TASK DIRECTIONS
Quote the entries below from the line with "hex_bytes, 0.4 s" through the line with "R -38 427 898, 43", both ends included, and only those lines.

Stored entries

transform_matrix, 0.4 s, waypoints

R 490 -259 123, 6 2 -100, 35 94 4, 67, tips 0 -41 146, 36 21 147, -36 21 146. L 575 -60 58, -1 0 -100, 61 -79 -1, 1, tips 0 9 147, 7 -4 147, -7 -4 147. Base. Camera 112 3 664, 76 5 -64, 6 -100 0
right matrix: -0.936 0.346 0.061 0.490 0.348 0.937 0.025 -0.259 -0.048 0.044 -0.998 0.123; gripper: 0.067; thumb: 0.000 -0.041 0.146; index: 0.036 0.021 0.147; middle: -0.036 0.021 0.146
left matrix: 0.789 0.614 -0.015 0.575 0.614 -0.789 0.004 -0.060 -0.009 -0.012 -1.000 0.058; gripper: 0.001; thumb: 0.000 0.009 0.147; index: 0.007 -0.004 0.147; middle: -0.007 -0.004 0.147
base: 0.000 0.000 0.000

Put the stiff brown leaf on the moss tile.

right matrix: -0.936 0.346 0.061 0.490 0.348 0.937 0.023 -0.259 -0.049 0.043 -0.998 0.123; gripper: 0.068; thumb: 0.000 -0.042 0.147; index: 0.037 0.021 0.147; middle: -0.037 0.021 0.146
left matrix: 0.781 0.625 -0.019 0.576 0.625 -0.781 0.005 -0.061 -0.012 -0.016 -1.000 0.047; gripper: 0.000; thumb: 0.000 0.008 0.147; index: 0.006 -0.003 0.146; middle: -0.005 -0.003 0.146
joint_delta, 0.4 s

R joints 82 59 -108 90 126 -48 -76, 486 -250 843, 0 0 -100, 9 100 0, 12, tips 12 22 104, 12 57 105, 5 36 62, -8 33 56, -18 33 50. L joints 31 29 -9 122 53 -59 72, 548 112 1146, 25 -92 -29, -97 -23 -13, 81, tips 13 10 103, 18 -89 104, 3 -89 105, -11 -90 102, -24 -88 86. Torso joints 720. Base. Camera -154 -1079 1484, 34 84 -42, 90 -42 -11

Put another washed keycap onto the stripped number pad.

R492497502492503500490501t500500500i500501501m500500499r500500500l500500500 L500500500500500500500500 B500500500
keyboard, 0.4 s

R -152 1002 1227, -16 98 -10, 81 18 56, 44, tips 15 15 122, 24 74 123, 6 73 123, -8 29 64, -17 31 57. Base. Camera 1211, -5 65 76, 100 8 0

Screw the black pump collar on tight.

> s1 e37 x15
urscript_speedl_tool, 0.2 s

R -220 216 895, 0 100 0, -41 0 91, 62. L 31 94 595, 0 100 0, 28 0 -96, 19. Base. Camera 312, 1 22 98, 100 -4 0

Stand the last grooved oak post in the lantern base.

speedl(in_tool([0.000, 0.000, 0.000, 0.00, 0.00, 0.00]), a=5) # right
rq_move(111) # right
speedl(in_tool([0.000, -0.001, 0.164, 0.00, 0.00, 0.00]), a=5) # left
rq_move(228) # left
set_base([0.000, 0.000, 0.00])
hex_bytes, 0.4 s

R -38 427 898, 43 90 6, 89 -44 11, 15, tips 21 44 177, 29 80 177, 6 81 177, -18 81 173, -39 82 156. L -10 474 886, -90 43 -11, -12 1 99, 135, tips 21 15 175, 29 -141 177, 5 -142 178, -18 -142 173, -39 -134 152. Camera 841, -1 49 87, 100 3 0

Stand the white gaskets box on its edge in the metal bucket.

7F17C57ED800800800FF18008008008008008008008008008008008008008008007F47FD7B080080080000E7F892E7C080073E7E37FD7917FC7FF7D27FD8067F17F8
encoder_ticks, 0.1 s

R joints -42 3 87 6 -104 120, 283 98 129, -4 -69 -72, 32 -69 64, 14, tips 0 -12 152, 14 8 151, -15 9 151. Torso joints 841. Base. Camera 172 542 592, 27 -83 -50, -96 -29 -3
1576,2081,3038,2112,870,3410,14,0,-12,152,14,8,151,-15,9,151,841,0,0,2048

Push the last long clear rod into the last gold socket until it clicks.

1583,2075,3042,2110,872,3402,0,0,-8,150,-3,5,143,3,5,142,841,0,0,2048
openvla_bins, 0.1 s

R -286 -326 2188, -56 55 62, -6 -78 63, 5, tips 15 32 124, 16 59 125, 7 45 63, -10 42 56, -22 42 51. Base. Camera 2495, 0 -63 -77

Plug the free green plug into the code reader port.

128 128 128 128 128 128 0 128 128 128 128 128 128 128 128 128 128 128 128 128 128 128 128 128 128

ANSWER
hex_bytes, 0.4 s

R -38 427 898, 43 90 6, 89 -44 11, 15, tips 21 44 177, 29 80 177, 6 81 177, -18 81 173, -39 82 156. L -10 474 886, -90 43 -11, -12 1 99, 135, tips 21 15 175, 29 -141 177, 5 -142 178, -18 -142 173, -39 -134 152. Camera 841, -1 49 87, 100 3 0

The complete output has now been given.